看着臺上亚瑟的动作,在急促的心跳中,宋令仪仿佛把两个人重迭看成一个人。
一曲结束,拉琳感受着宋令仪不自觉抓紧的手,看着激动过后陷入疲惫的深情,朝退场的亚瑟不着痕迹的比了个大拇指。
亚瑟看着,只爽朗一笑,他可毫不怀疑宋令仪对此的喜欢。毕竟,高中时每当他演出完后,看见的都是眼睛亮晶晶的宋令仪。
每次看完演出,激动的宋令仪都会用她那亮晶晶的眼神让亚瑟感觉到无比的自豪。
作为一名“小跟班”,他得到这种眼神的机会只有两个,一是自己演出完后,二是自己教她弹吉他时。
亚瑟交宋令仪弹吉他的事情很偶然,在他的记忆裏是刚好撞见。
认真的班长在打扫完当天的公共卫生准备回家时,刚好听到教室不远处的音乐室传来乐器声,好奇的班长前往查看,发现竟然是自己那个调皮的“小跟班”。
喜欢听金属乐队的班长请求他教授自己,一来二去,每天下午放学后的一小时就是他们俩雷打不动的教学时间。
但事实,真的是亚瑟一个人看到的这样吗?
发觉自己动心的宋令仪,没等自己处理好心情,就得继续上班面对亚瑟。
作为一名医学院优秀毕业生,她对自己爱上病人的行为十分谴责,觉得自己乘人之危,并告诫自己不准在病人面前表露出来。
她不可以利用亚瑟刚还没痊愈依赖医护人员的心情来诱导他喜欢上自己,那是十分可耻的。
动心但要求自己克制的心态使得宋令仪十分痛苦,她的职业道德不允许,但人没有办法控制自己动心。
即使她有意避开亚瑟,可作为医护人员不能时时刻刻都拒绝照顾病患。况且,亚瑟与她关系颇好,不能因此随意拒绝伤了情谊。
就在宋令仪处在这种无限割裂自己、制止自己的状态时,一番对话打断了这个过程。
宋令仪去找拉琳学习时,意外在门外瞧见亚瑟与拉琳二人在聊天。宋令仪本想转头就走,她没有偷听别人说话的习惯,想等他们二人聊完再进去。
就在这时,她听见裏面拉琳忽然提高音调,说了一句话,内容使她楞在原地。
“你说真的,你在中国读过书,不是骗我的吧?”
“真的,我骗你做什么。”
“那你说说,你读得什么学校。”
房间内,拉琳与亚瑟二人一唱一和,看着门外的衣角,特意提高了音调。
“广南一中,你看,说了你也不知道。”
“真的假的,你不会是抄lucy姐姐的吧。”
“为什么这么说?”
“因为lucy姐姐也是这个学校的。”
听着外面半天没有动静,也不见门被推开。拉琳看着亚瑟,悄声问到。
“这样真的有用吗?”
亚瑟同样悄声回应。
“只能这样了,再不让她搞明白,她得被自己过高的职业道德困在裏面。”
“还要在说吗?剧本上还有词。”
“不用了,再说她得怀疑了。”
看着桌上的剧本,亚瑟以迅雷不及掩耳之速收了起来,让没拿到手看下一页的拉琳十分沮丧。

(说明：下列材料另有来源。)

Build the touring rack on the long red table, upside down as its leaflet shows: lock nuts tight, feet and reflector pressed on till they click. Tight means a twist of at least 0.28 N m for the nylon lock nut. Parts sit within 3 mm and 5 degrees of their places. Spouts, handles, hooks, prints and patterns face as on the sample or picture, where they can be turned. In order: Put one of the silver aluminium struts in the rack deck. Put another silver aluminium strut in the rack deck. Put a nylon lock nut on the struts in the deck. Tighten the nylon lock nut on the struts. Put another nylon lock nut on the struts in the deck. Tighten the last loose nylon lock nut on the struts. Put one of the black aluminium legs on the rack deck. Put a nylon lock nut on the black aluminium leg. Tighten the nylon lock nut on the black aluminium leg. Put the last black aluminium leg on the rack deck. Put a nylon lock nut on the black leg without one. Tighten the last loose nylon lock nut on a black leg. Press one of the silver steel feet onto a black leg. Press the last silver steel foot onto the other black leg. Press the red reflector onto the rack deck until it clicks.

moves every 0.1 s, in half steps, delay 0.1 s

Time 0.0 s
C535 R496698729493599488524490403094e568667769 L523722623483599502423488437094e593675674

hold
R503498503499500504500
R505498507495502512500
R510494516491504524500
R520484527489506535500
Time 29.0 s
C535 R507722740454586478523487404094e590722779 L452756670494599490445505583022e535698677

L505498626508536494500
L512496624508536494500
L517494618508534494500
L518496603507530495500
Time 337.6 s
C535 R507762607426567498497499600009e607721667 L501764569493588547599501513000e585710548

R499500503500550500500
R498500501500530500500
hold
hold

但碍于外面思考的宋令仪,二人只能在房间内以一种文雅不出声的方式表达自己的意思---瞪眼,于是房间裏出现了两个互相和对方瞪眼的大人小孩。
此刻站在门外的宋令仪脑子裏一片混乱,她努力拼凑信息,闭上眼深呼吸几次,终于静下心捋清事情。
亚瑟说自己是高中曾经在中国读书,他在中国读的高中就是广南一中。
回想与亚瑟相处过程中觉得十分熟悉的行为,再回想记忆中那个人的行为,简直可以说是一模一样,除了发色。

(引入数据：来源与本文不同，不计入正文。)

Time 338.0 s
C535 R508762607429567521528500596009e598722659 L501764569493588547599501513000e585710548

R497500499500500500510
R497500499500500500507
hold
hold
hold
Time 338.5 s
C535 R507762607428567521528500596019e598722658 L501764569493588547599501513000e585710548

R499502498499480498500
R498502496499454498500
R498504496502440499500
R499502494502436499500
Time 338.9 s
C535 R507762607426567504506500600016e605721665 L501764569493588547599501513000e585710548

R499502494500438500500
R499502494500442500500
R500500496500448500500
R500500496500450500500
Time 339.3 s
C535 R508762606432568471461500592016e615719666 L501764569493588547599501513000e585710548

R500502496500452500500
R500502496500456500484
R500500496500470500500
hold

宋令仪现在十分想冲进去找亚瑟问个明白,但她不是这种人,不能因为这些就断定亚瑟就是那个人。
当然,这些在亚瑟推门而出的那瞬间有了解决方法,直接找本人了解清楚。
太过激动的宋令仪没有发现,看见她努力压制激动的模样,亚瑟表露出的不是疑惑,是克制不住的高兴与满意。
只不过,亚瑟的这番行为,註定要使他受到挫折。毕竟,最好不要有太多秘密隐瞒你的伴侣。